Dynamic keys should be hosted on the outline server to remove an additional single point of failure. That is the whole point of the introduction of this new feature.

TLS Validation

To ensure secure connections, we need a reliable way for the client to validate the server's TLS certificate. Two potential solutions are:

* Adding support for a certificate fingerprint directly into the dynamic key. This needs client support.

* Enabling IP-based TLS certificate provisioning, which would allow the server to automatically obtain a valid certificate for its IP address.

If the user does not want to use a domain name and use the IP of the server, then they have to create a free account on ZeroSSL, which gives them a 90-day certificate, or they have the option to pay and get a 1-year certificate.

• The unpaid certificate expires after 90 days, and the user needs to renew it. What could we do to avoid this and not need a renewal? Manual renewal of the certificate is not feasible.
  • One way to get around it is to allow the Outline client to fetch the IP-based key content even if its certificate is expired, but it compromises security.
  • The paid version of ZeroSSL gives you an API which seems to allow the user to renew the certificate automatically.

Endpoint Migration

The server must support seamless migration from one endpoint (e.g., IP address and port) to another.

* The server will maintain a list of valid endpoints and listen for connections on all of them simultaneously.

* To migrate, an administrator would add the new endpoint to the list. Once all clients have switched over, the old endpoint can be removed. Note that endpoints for static keys can never be removed without breaking the keys. We should enforce no key is assigned to the endpoint before being able to delete it.

* Supported endpoint protocols include TCP, UDP, and WebSocket streams/packets. The implementation of the WebSocket endpoint can either remain separate or be reverse-proxied through another server (TBD).

A robust API will be required to manage all these functions, including key generation and endpoint management.

If the dynamic key is supposed to be stored on the outline server and the server has an IP based certificate, then when the IP of the server changes, a new TLS certificate has to be acquired and stored on it which cannot be done automatically and needs to be done manually by the user, for example, if ZeroSSL is to be used. Therefore, my suggestion is to only use a domain-based TLS certificate when the IP is supposed to change.
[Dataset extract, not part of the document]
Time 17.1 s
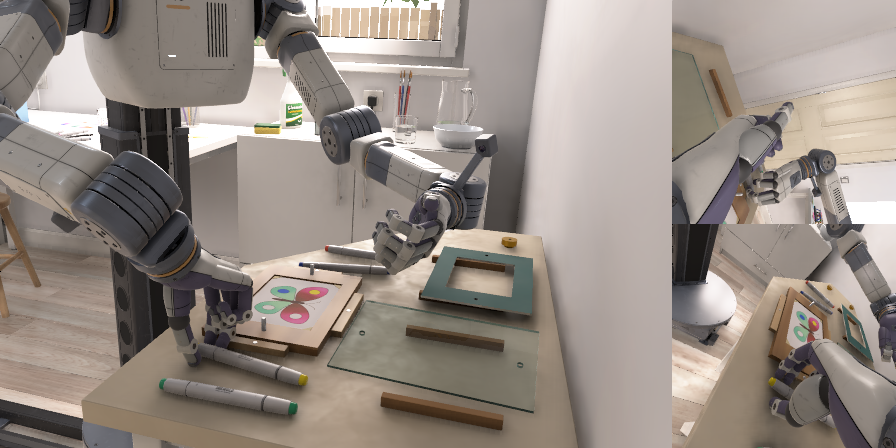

• In addition, even when a VPN provider has created a server, he/she might switch its IP, and then, if the default scheme is using dynamic keys, the key content cannot be retrieved because the TLS cannot verify the source, and the following error is seen. This can be part of the API that @fortuna suggested, but it needs to update the TLS certificate files, too.

		SessionConfigFetchFailed: failed to fetch the URL
		Details: {
		"url": " https://SERVER_IP/report.yaml"
		}
		Cause: ERR_INTERNAL_ERROR: Get " https://SERVER_IP/report.yaml": tls: failed to verify certificate: x509: cannot validate certificate for [SERVER_IP](https://20.102.96.157/) because it doesn't contain any IP SANs

The endpoint migration can be either of the following:

• Server IP/domain and port for accepting VPN connections
• Server IP/domain and port for fetching dynamic access keys

When the IP of the server is migrated and dynamic keys are used:

• The dynamic key retrieval will remain the same as long as the port remains the same because it is based on the domain, and as explained earlier, it should not be IP-based.
• The VPN connection will not be affected because the new key content has been fetched successfully.

Ephemeral Keys ⏳

Looking ahead, this dynamic key infrastructure could be extended to support ephemeral keys. Instead of fetching a static configuration, the client could fetch temporary, single-session credentials upon connecting.

This would provide forward secrecy (a compromised key couldn't be used to decrypt past traffic) and allow the server to automatically prune inactive credentials, strengthening the trial decryption authentication process. This concept is out of scope for the current proposal but represents a valuable future enhancement.